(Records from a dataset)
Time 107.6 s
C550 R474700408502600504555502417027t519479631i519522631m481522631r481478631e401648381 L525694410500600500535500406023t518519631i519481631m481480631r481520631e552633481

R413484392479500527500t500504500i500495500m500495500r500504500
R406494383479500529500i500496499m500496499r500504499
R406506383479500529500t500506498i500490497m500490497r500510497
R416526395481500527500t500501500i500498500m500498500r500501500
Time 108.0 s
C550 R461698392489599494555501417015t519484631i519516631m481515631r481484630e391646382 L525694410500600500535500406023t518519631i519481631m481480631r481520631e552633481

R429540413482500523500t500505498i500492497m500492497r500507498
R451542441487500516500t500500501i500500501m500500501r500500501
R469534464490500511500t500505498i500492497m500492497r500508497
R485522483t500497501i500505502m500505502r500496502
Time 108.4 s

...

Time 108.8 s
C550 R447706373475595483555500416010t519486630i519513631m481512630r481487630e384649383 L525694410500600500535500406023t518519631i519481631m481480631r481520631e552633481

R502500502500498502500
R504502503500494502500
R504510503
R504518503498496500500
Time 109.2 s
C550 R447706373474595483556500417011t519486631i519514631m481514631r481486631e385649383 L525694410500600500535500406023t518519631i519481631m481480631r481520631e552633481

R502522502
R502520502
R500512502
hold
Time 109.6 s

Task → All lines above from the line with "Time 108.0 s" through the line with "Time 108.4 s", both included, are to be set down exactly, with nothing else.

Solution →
Time 108.0 s
C550 R461698392489599494555501417015t519484631i519516631m481515631r481484630e391646382 L525694410500600500535500406023t518519631i519481631m481480631r481520631e552633481

R429540413482500523500t500505498i500492497m500492497r500507498
R451542441487500516500t500500501i500500501m500500501r500500501
R469534464490500511500t500505498i500492497m500492497r500508497
R485522483t500497501i500505502m500505502r500496502
Time 108.4 s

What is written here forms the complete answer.